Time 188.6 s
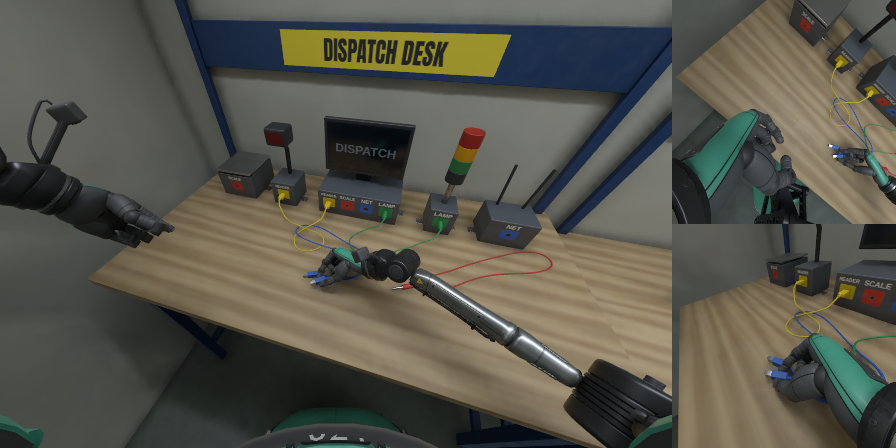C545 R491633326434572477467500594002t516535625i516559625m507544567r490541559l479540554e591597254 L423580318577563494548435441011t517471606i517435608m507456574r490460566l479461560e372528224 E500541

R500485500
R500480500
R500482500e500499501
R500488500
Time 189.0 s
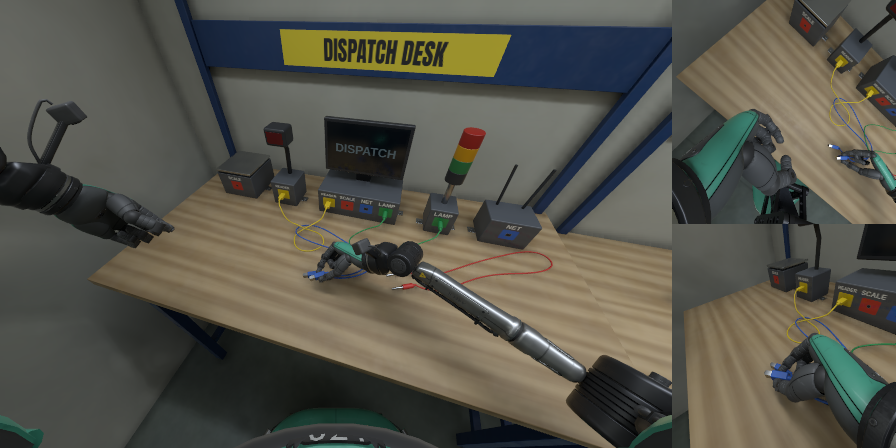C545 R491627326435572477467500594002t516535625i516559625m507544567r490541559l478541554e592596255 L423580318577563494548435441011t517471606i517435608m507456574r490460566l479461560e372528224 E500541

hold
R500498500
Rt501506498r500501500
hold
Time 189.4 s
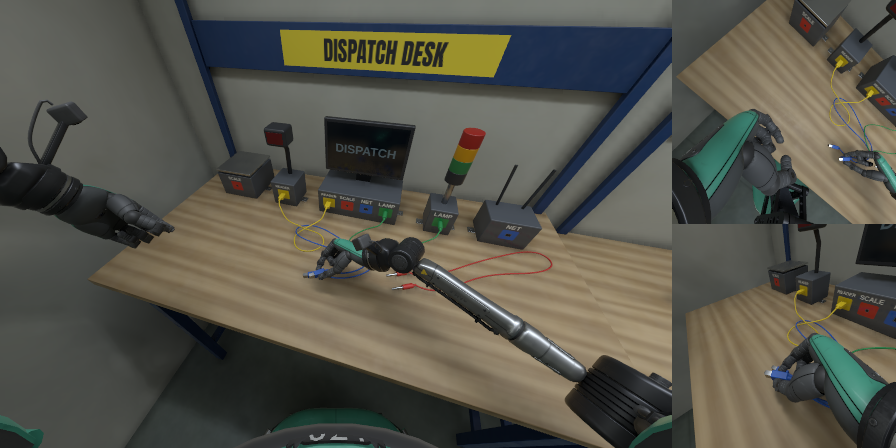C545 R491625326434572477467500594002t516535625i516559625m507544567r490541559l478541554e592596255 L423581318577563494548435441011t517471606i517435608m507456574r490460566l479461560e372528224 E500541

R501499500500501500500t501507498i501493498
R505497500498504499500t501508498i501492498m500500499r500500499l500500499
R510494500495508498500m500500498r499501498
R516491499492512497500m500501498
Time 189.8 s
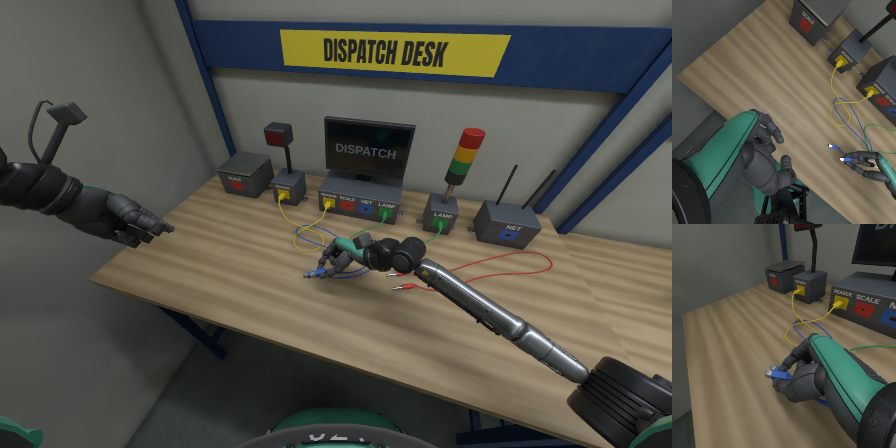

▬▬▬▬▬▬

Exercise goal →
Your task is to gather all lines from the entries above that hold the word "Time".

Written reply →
Time 188.6 s
Time 189.0 s
Time 189.4 s
Time 189.8 s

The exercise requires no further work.